Erano già molto avanti nella nuova traversata, e le fastidiose interferenze nel ponte telepatico ripresero più forti di prima. Le scariche, l’appannamento della qualità del contatto, iniziata verso la fine del quinto mese di viaggio per intensificarsi in determinati momenti e poi sparire senza alcun preavviso, tornarono a farsi sentire con violenza quantomai inaspettata. Alcune volte, Noelle riusciva a malapena a mettersi in contatto con Yvonne.
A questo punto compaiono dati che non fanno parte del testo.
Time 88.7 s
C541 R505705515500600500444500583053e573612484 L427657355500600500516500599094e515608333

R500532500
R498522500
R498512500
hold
Nonostante il viaggio procedesse senza problemi, un giorno sereno dopo l’altro, il comandante insisteva comunque per inviare alla Terra il rapporto quotidiano e riceverne in cambio notizie. Riteneva di importanza essenziale il continuo contatto, sia per la gente della Terra, che viveva per procura l’avventura più eccitante di una languida esistenza grazie alle imprese degli uomini e delle donne della Wotan, sia per il suo equipaggio, che traeva un immenso beneficio psicologico dall’apprendere e commentare le notizie del giorno ricevute praticamente in diretta.
Tuttavia, da un certo punto in poi, i problemi di comunicazione si fecero seri, e Noelle dovette impegnarsi con tutte le sue forze per mantenere un contatto sempre più vago con la lontanissima Yvonne. Si impegnava a tal punto che il comandante cominciò a temere per la sua salute. Il suo sforzo era tale da trasmettersi anche a lui.
— Ho un nuovo comunicato da inviare — le disse un giorno il comandante, con tono il più normale possibile. — Se la sente di tentare?
— Certo che sì! — esclamò lei, quasi seccata. Ma poi sorrise e disse: — Si tolga dalla testa l’idea di mettermi a riposo, comandante. Deve pur esistere il modo di eliminare questa interferenza.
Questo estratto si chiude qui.